Закашлялись старики, спрятали глаза, задумались, ушли далеко от костра, пытаясь заглянуть в далекое.
— Никто того не знает! — нарушил молчание Кентин. — И не дано нам того знать…
— Кха! — презрительно усмехнулся древний, как ворон, Лозьвин. — Кхау-крра-ха! Манси пришли с полуденной стороны, из просторных мест, где зеленым пожаром полыхали травы. Манси шли оттуда и впереди себя гнали табуны коней, гнали стада коров и овец. А в повозках везли зерно — ячмень, овес, рожь. Тогда дети сосали кобылиц, а мужчины хмелели от молочной винки. Они были умнее вас…
— Так это мансийские кони? — с надеждой спрашивал Максим.
— Нет! — отрезал Лозьвин, великий лошадник, он знает язык коня, его сердце, его верность и дружбу. — Нет! То были угорские кони. Дикие кони угров! А потом смешались кони… Дикое, невзнузданное семя растаяло в ленивой, дряблой крови здешних кобылиц!
— А почему люди сосьвинских земель не имеют коня? — спросил Кентин. — Они называют себя манси, но знают только оленя.

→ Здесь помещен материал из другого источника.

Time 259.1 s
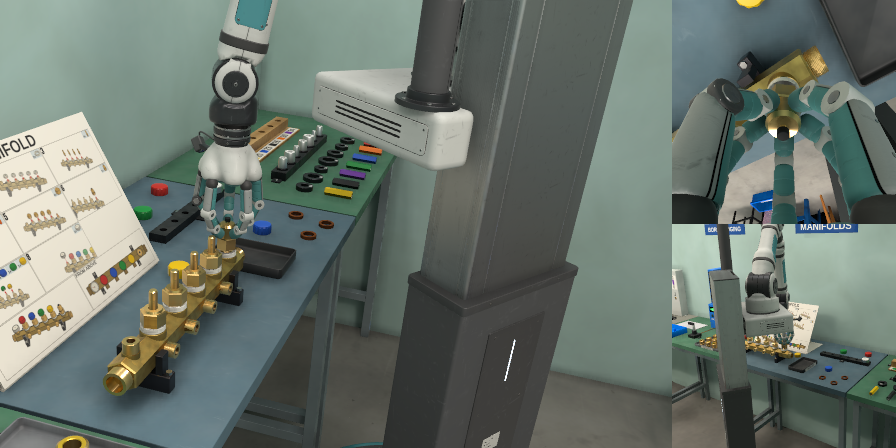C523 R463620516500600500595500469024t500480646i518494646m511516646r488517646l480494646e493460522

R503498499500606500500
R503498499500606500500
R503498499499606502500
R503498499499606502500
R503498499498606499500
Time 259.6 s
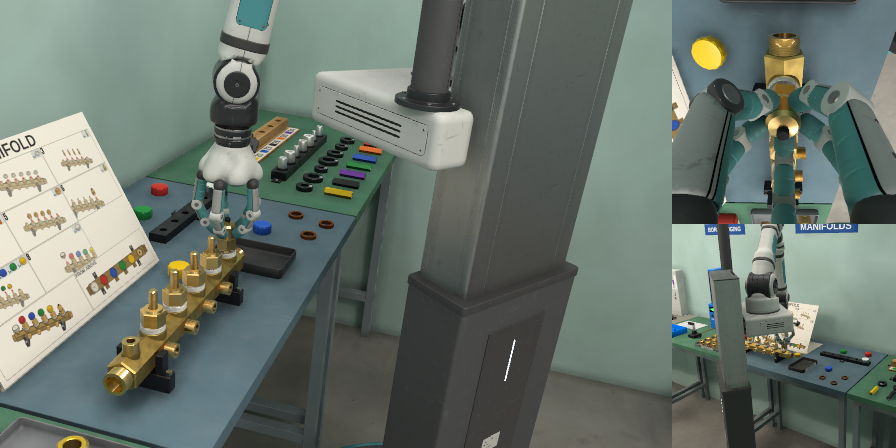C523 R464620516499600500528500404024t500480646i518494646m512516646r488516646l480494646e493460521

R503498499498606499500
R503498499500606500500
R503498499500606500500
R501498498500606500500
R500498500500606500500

— Кхау-крра-ха! — кашель разрывал грудь Лозьвина. — Наверное, они пришли в верховья Сосьвы задолго до нас, покинув угорское гнездо. Но они нашей крови. В долинах сосьвинских рек — так говорили старики — обитали древние люди, и они слились в одну речку и теперь зовутся людьми Сосьвы-Тахы.
— Верно… У них много не наших слов… совсем чужих и непонятных, — сказал Максим Картин. — Их им оставили те, кто давно уже стал землей, лесом и рекою, тенью облаков…
Наверное, манси Конды и Пелыма — другой народ, другая волна большого народа. Они промышляли много рыбы, ставя запор на Евре. Они промышляли крупного зверя и добывали дорогую пушнину, обменивая у русских на ружья, топоры и ножи, на хлеб, соль и сахар. Они меняли пушнину на золотые, серебряные украшения, на табак и шелковые ленты, сукно и капканы.
С хлебом всегда было трудно. Но ведь жили как-то, сами сеяли понемногу ржи, да ячменя, и овса. За своими избами на солнечных местах разбивали евринцы огороды, земли сколько хочешь, но не всякая земля отдает плод и семя. Знали они давно, что земля жадно принимает навоз — хоть коровий, хоть конский — да золу, а золы за зиму набиралось много. Земля бурела, темнела и теплела от перегноя, женщины в корзинах таскали на грядки черную зернистую землю с луговых кротовин. Сеяли рожь, проращивали ее, солодили, готовили квасы и сусла. Сеяли овес на толокно и кисели, ячмень на кашу. У крепких хозяев, где подрастали пятеро-шестеро сыновей, огороды от избы до реки обносились тыном из жердей. В огороде выкапывалась яма, куда засыпалась репа. Научили сажать ее русские, что приходили из Леушей и Нахрачей за ураком — копченой рыбой. Русские показали, как выращивать репу и брюкву, хорошая брюква нарождалась, да и лук добрый. В огородах отводилось место для хреновника — чего ему, растет себе, копай знай. А отпаренный урак с квасом да заправленный свежим хреном — о, только боги едят!